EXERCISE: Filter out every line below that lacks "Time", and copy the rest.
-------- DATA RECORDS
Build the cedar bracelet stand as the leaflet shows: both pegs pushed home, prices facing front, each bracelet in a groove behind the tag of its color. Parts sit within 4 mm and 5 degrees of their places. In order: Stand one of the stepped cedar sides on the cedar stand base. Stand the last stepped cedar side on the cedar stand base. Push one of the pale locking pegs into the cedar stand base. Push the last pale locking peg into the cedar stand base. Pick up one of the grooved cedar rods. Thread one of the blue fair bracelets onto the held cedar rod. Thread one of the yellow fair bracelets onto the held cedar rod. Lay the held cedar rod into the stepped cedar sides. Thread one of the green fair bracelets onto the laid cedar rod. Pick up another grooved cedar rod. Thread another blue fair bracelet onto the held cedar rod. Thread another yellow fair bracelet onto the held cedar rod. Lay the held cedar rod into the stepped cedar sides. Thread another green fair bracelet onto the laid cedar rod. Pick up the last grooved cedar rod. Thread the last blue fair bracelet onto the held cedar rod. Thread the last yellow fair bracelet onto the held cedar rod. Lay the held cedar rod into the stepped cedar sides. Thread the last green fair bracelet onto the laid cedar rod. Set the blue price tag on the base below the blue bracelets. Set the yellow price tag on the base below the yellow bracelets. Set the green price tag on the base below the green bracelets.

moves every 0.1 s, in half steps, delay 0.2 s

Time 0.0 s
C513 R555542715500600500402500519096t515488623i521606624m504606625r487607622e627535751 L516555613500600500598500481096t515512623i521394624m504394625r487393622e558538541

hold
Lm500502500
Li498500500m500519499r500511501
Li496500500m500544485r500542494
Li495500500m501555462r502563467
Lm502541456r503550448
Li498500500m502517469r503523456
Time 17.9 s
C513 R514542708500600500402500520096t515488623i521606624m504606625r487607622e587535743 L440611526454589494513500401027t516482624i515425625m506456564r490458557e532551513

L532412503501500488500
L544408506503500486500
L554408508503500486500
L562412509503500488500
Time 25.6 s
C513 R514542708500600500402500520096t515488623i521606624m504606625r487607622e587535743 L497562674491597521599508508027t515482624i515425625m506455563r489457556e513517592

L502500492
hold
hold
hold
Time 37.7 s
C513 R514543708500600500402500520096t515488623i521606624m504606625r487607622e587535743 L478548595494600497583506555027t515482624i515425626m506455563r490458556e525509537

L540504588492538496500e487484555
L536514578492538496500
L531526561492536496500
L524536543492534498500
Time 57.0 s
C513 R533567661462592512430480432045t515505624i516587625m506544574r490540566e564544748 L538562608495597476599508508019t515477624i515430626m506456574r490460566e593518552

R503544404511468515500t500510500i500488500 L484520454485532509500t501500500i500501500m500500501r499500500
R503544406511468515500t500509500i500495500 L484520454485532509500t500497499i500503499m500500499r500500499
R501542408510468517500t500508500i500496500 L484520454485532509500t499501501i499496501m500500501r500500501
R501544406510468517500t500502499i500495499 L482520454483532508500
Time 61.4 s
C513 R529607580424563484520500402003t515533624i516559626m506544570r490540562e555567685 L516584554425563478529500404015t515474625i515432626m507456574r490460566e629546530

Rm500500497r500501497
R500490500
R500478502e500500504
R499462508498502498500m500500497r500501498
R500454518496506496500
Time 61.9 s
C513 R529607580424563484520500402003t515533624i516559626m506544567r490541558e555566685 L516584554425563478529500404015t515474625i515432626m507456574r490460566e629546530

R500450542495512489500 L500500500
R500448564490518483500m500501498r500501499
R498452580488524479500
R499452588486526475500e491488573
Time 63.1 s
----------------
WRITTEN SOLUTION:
Time 0.0 s
Time 17.9 s
Time 25.6 s
Time 37.7 s
Time 57.0 s
Time 61.4 s
Time 61.9 s
Time 63.1 s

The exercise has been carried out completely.